298 Any member cannot have more than two powers to vote.
299
300 The secret ballot is adopted if a member asks for it.
301
302 Ballot conditions are defined each year by the board of directors.
303
304 Board of director's deliberations concerning property acquisition, transferral
305 and alienation necessary for the purposes of the association,
306 taking on of a mortgage on this property, leases beyond nine years,
307 alienation of possession and loans must be approved by the general meeting.
308
309 Minutes of the meetings' deliberations are recorded by the secretary
310 in a register and signed by himself and the chairman.
311
312 ## Article 13 - Extraordinary general meeting
313
314 The statutes can be modified by the general meeting,
315 at the board of directors' instigation, or at the instigation of at least
316 20% of the members that attend the general meeting.
317
318 In each case, the proposed modifications are recorded in the next
319 general meeting's agenda which must be sent to every assembly member
320 two weeks in advance.
321
322 The extraordinary general meeting's deliberations are invalid
323 if not at least one third of it's members are present or represented.
324
325 If this quorum is not reached, a second general meeting is called with
326 the same agenda, with a delay of at least two weeks' time.
327
328 No quorum is required for the second call.
329
330 The statutes can only be modified with a two-third majority
331 of the members present, both after the first and after the second convocation.
332
333 ## Article 14 - Dissolution
334
335 The general meeting can also be called, on the same terms as above,
336 to pronounce it's opinion about the dissolution of the association.
337
338 It's deliberations are not valid if not at least half of it's members
339 are present or represented.
340
341 If this quorum is not reached, a second assembly is called for,
342 with the same agenda, after a minimum period of two weeks' time.
343
344 For the second convocation a quorum is not required.
345
346 The dissolution of the association can only be approved with a two-thirds
347 majority of the members present, both after the first and after the second call.
348
349 The general meeting makes one or several liquidators responsible
350 for the liquidation of the association's liabilities and assets.
351
352 It gives the net assets to one or several similar organisations,
353 or to any one organisation it will decide, but excepting the members of the association.
354
355 The liquidator(s) is (are) charged to carry out all declarations
356 and publication formalities as provided for by the laws and regulations currently in force.
357
358 ## Article 15 - Resources
359
360 The association resources are made up of:
361
362 * help, mostly financial, that can be put at the disposal of the association
363 by any natural or legal person
364 * donations received by natural or legal persons
365 * income from assets
366 * subcriptions or inscriptions of its members as they are set by the general meeting
367 * grants from the State, from departmental or communal authorities,
368 and from public enterprises
369 * resources created on an exceptional basis and as far as needed
370 with any agreement by the authorities (collections, lectures, raffles,
371 meetings, shows, etc., authorised for the profit of the association)

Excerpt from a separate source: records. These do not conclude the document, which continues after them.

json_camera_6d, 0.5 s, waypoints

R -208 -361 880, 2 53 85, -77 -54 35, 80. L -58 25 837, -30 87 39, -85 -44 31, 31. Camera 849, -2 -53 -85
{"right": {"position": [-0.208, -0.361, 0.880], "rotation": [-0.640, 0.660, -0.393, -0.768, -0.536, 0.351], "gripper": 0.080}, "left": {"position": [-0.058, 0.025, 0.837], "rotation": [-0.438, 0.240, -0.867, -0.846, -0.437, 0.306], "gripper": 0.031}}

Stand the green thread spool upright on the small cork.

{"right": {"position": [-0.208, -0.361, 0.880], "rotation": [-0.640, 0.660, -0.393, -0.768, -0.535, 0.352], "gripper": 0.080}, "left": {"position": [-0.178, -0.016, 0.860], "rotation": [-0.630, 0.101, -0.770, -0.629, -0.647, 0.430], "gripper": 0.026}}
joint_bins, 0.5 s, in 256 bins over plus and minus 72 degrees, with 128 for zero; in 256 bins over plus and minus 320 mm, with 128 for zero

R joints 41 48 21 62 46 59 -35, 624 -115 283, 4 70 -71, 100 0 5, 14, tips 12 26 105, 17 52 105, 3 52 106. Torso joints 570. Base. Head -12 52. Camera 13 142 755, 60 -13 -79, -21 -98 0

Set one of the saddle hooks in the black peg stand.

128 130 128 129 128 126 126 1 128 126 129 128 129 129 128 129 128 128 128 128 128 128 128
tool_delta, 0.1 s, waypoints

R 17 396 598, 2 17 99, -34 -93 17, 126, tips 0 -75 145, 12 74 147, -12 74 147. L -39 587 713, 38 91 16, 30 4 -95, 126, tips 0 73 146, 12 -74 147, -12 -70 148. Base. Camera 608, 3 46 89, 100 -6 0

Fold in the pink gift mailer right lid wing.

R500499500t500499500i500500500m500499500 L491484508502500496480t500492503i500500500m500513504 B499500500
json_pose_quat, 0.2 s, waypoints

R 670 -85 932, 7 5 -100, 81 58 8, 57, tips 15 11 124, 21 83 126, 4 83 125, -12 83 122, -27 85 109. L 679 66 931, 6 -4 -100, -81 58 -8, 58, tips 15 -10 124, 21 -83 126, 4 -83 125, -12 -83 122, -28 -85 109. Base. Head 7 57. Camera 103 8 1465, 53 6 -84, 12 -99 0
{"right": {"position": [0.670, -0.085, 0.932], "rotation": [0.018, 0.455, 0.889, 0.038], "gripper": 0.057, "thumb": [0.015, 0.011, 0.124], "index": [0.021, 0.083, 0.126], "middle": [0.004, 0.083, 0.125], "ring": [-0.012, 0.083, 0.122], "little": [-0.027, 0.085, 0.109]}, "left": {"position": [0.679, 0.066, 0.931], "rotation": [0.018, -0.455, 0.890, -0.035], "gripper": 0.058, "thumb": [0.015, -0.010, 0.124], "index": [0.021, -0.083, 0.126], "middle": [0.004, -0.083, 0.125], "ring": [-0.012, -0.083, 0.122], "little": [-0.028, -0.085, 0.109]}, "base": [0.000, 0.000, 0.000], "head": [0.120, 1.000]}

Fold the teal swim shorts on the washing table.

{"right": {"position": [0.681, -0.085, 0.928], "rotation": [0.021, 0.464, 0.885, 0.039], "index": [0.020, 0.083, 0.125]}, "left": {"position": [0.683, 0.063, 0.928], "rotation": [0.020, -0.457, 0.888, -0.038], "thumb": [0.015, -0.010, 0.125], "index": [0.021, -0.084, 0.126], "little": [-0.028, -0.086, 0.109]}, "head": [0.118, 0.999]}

372 * sales to the members
373
374 and any other resources authorised by the law
375
376 * proceeds from sales of assets or of services delivered
377 * industrial property ('trademark') revenues.
378
379 ## Article 16 - Internal regulations
380
381 The board of directors may set out internal regulations that will be approved
382 by the general assembly.
383
384 Such regulations, if any, will specify the modalities of executing the present statutes.
385
386 They may equally fix any points not foreseen in these statutes.
387
388 Subsequently, it will be possible to update the internal regulations
389 through modifications that the board of directors will have to submit
390 for approval to the general meeting.
391
392 The internal regulations are applicable to all association members.
393
394 ## Article 17 - Legal competence
395
396 The competent court for any actions concerning the association is the one
397 in whose area the association has it's registered office.